Sustainable planning of water allocation in the agricultural sector requires attention to soil, plant, climate and their limitations. This study was conducted in order to develop a real-time framework for simulating soil–water balance in the root zone, crop growth curve and irrigation planning of rapeseed cultivation in Henan Province, China during a cropping season from March to October 2022. Simulation of production functions with field information calibration at daily time step was developed to accurately estimate the simulation of crop growth and soil water balance. Particle swarm optimization (PSO) algorithm is incorporated as an efficient tool to evaluate the water productivity as objective function in a self-organizing framework. Choosing the appropriate planting date for rapeseed cultivation at the beginning of the growing season was evaluated to increase the use of precipitation for canopy cover growth and thus reduce irrigation water consumption.
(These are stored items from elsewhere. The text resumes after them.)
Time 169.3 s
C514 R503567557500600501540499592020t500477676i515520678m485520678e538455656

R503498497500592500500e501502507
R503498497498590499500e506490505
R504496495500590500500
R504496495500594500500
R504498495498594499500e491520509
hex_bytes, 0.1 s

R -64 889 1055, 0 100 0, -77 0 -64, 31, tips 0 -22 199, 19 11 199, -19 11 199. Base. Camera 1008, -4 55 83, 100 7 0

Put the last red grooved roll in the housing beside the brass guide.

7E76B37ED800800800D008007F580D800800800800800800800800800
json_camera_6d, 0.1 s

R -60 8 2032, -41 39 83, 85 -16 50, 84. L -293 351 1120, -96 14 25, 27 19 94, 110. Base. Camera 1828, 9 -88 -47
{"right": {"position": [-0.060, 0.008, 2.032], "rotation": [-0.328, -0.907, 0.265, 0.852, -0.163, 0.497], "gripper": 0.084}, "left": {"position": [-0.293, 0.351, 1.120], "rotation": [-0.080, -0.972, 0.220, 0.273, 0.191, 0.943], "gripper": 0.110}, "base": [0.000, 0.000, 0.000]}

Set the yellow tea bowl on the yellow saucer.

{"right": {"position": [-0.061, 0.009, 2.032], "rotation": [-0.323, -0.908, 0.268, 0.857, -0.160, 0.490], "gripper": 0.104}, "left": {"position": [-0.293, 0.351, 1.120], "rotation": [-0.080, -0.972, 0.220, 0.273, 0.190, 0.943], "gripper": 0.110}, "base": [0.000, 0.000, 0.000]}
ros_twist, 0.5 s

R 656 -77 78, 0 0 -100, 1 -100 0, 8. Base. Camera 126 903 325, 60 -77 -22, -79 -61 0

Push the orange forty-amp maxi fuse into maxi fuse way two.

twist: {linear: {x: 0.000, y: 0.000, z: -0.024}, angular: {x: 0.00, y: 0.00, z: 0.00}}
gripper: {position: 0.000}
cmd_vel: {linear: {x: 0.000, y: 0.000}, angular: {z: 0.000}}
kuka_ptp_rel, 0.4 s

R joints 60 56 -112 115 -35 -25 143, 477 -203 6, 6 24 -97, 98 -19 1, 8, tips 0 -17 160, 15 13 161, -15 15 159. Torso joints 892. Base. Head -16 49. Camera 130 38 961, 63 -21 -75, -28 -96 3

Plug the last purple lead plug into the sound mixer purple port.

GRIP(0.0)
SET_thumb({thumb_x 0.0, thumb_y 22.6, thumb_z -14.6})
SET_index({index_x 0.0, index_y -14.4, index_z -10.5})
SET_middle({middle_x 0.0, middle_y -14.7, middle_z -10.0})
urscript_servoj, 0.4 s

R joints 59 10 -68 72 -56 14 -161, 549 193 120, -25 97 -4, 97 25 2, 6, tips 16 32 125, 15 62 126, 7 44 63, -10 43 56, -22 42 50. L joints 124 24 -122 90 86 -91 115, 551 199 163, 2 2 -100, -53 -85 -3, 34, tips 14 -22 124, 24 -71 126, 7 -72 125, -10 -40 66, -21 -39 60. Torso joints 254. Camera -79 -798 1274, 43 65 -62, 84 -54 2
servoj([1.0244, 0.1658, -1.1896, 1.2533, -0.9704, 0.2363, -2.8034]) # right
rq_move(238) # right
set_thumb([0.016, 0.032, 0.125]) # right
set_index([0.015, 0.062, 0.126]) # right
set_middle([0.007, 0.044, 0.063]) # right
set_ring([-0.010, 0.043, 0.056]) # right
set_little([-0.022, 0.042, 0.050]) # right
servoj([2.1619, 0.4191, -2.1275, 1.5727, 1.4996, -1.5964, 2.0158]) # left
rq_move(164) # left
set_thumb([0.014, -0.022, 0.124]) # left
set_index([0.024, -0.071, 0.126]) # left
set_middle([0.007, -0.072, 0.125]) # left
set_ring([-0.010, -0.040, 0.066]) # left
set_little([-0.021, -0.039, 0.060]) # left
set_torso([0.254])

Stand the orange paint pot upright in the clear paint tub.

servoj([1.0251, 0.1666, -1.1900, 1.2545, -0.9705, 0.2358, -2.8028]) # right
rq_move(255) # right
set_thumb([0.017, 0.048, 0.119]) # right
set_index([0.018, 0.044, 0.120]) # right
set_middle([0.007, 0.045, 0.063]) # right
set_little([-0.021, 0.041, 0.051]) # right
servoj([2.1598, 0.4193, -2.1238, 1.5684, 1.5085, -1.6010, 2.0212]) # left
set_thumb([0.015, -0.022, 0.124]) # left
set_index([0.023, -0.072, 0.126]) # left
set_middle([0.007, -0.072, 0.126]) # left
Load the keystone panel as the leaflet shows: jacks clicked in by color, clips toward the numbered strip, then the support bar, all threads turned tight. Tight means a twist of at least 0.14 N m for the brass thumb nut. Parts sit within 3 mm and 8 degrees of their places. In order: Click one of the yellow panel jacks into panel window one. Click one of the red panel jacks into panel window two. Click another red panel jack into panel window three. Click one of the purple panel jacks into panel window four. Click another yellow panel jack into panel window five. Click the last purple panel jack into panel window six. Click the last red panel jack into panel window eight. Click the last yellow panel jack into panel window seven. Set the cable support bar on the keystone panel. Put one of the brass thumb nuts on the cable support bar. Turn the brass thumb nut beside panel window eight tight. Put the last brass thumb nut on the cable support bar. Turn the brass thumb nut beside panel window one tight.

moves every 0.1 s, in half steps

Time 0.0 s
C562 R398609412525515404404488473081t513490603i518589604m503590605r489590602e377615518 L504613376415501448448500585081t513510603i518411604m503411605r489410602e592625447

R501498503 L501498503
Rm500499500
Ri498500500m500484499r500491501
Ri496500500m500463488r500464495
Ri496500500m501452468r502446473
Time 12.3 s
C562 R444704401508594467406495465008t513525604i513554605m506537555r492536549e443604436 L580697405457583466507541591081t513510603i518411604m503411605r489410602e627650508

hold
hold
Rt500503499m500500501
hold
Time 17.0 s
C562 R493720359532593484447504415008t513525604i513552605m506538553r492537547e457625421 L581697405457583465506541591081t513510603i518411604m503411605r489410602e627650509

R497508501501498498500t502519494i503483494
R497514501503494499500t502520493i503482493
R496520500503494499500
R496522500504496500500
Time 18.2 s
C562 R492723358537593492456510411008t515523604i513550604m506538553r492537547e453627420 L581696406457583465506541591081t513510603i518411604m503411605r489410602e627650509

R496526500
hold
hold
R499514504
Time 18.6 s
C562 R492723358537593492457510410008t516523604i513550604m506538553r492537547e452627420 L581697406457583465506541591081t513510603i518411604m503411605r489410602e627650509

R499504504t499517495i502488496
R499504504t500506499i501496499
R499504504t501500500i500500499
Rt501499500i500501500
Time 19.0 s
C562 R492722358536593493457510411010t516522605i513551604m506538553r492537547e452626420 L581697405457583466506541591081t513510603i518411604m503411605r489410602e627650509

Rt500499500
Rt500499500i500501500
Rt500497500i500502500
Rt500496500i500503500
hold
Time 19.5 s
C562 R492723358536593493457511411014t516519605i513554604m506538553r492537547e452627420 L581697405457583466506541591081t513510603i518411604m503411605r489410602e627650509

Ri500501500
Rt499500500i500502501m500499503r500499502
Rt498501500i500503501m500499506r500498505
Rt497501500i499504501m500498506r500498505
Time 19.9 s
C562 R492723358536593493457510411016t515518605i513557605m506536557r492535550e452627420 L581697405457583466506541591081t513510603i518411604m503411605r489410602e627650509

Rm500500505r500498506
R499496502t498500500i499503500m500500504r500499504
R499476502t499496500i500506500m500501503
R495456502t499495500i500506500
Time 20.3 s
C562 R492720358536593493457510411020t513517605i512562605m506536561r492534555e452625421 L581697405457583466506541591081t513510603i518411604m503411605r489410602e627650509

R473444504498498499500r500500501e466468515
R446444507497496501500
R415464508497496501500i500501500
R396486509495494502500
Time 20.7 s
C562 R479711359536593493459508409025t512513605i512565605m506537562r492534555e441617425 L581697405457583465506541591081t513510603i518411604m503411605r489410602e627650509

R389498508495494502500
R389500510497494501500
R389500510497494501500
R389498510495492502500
The results showed that the proposed model increased water productivity by 23% as the objective function, and evaporation from the soil surface decreased by 16%. The maximum difference between the irrigation depth in the optimal and existing strategies was 41 mm in the germination stages until the seed-filling stage, which caused a decrease in final biomass and plant transpiration.
An optimization framework was used to find the sustainable strategy of water distribution in rapeseed cultivation.
A daily time step modeling was developed to estimate the crop growth process.
Improving the planting date increased water productivity and effective use of rainfall.